- Born: 1 December 1910 Voronezh, Russian Empire
- Died: 14 September 1983 (aged 72) Soviet Union
- Occupations: Writer, Director
- Years active: 1937-1979 (film)
- Notable work: Amphibian Man (1961)

= Gennadi Kazansky =

Soviet film director

Gennadi Kazansky (1 December 1910 – 14 September 1983) was a Soviet film director of the Soviet era.

==Life and career==
Gennadi Kazansky was born on 18 November 18 or December 1910 in Voronezh. He studied art history at the Leningrad Institute of Art History and graduated in 1930. He was an associate professor of the practice of cinematic arts at the Russian State Institute of Performing Arts. His film career began in 1931. He worked at the film studio Lenfilm, first as an assistant director, and since 1937 as a director.

During the war, along with other employees of Lenfilm and Mosfilm, he was evacuated to Almaty, where he worked at the film studio Kazakhfilm, then at Mosfilm.

In 1944 he returned to Leningrad and continued to work at Lenfilm. From 1946 to 1947 he was an employee of the Ashkhabad Film Studio, then again returned to Lenfilm, where he worked for the rest of his life.

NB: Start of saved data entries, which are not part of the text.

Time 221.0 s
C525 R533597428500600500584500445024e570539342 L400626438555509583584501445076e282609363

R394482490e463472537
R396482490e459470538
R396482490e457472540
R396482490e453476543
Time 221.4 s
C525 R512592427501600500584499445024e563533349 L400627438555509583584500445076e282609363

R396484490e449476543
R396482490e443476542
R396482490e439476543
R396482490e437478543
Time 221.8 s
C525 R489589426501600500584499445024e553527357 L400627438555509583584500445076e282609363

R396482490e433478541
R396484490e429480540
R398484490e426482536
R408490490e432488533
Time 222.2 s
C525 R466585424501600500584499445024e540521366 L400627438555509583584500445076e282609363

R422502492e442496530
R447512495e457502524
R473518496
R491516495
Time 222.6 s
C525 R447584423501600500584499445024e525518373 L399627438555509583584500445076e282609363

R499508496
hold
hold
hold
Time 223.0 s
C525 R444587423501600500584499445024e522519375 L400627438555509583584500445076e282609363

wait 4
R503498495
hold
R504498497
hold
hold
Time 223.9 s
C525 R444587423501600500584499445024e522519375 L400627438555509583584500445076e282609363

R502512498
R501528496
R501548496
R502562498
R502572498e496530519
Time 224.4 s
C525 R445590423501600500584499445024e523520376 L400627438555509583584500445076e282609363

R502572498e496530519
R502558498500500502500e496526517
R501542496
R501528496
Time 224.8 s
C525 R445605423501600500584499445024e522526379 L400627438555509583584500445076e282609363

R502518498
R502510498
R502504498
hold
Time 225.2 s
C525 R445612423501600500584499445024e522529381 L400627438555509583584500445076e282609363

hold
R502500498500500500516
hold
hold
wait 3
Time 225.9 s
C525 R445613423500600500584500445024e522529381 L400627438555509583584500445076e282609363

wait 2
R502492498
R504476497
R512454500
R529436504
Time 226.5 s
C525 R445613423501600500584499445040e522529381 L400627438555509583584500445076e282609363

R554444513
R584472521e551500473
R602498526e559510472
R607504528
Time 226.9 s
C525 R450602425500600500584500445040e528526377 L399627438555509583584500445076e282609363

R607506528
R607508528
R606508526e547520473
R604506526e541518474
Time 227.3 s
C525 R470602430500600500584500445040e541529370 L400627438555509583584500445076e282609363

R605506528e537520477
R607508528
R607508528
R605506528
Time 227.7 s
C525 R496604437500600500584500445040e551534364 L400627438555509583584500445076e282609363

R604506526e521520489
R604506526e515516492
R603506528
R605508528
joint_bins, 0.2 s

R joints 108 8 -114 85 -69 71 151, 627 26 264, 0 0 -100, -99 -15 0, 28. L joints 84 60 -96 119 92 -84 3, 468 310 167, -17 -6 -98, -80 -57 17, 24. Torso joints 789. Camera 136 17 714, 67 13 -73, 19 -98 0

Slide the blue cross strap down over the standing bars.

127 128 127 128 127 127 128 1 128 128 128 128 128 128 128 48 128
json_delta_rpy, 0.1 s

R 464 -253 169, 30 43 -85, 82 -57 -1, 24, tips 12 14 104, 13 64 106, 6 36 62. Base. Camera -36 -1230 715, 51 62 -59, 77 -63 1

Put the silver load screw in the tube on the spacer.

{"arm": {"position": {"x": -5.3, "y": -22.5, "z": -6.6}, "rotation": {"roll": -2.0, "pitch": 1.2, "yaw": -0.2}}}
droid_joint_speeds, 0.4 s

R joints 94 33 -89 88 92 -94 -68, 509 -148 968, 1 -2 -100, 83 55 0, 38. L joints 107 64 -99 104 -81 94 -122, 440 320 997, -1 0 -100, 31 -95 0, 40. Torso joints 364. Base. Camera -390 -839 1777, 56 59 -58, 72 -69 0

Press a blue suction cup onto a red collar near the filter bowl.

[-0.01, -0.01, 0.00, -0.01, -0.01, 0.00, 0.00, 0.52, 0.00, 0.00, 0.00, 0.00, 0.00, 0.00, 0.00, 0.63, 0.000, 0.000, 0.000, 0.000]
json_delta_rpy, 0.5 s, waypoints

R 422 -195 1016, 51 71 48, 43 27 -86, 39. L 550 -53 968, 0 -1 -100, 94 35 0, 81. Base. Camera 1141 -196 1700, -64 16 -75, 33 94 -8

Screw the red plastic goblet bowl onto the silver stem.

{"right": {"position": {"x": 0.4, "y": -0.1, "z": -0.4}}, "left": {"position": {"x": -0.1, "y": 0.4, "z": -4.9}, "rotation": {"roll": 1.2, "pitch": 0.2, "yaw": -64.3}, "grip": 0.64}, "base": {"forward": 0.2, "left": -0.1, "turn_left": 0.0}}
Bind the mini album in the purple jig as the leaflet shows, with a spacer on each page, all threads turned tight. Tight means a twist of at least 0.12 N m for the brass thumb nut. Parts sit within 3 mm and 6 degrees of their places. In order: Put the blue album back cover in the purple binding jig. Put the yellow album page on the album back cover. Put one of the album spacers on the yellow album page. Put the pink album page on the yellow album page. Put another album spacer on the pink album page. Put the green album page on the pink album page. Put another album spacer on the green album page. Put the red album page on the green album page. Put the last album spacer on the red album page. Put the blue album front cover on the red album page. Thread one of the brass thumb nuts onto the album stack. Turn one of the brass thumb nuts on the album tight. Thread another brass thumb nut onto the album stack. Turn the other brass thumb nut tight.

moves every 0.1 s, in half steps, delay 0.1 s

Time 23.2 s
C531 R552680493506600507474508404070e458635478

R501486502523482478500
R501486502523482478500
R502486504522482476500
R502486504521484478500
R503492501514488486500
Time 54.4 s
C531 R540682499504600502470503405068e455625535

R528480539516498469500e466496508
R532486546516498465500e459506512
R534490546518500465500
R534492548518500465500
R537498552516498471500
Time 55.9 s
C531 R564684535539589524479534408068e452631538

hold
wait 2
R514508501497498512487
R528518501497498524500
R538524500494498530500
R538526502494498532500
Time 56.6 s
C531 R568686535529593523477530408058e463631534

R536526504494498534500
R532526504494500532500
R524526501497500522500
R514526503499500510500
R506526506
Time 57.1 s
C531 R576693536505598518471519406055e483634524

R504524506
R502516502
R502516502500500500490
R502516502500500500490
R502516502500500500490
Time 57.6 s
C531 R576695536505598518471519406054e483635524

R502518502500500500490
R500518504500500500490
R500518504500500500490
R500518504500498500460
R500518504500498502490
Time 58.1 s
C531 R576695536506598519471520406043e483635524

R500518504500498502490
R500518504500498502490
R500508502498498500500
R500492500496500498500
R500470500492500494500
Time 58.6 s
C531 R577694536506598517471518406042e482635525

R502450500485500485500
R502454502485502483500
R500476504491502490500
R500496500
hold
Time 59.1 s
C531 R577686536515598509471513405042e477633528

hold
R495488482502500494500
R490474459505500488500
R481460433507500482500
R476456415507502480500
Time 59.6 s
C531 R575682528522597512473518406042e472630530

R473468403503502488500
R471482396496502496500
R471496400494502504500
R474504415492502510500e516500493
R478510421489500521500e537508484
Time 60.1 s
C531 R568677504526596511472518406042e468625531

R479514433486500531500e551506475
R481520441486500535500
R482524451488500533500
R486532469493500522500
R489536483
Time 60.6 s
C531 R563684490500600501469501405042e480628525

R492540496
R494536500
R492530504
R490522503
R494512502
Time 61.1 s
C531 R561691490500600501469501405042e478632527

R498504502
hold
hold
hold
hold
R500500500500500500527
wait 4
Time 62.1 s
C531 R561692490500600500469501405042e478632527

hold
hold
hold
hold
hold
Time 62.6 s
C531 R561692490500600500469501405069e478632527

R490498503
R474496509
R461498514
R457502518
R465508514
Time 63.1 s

In 1956 he staged a children's film Old Khottabych based on the fairy tale by Lazar Lagin, which won a number of prizes at international festivals.

The film Amphibian Man, codirected with Vladimir Chebotaryov, became the leader of Soviet distribution in 1962 (65.5 million viewers). It is little-known in the West, but has become a cult classic in Soviet Union.

Gennadi Kazansky died on September 14, 1983. He was buried at the Bogoslovskoe Cemetery in Leningrad.

==Selected filmography==
- Rimsky-Korsakov (1952)
- An Ardent Heart (1953)
- Old Khottabych (1956)
- Amphibian Man (1962)
- The Snow Queen (1966)
- New Year Adventures of Masha and Vitya (1975)

== Bibliography ==
- Goble, Alan. The Complete Index to Literary Sources in Film. Walter de Gruyter, 1999.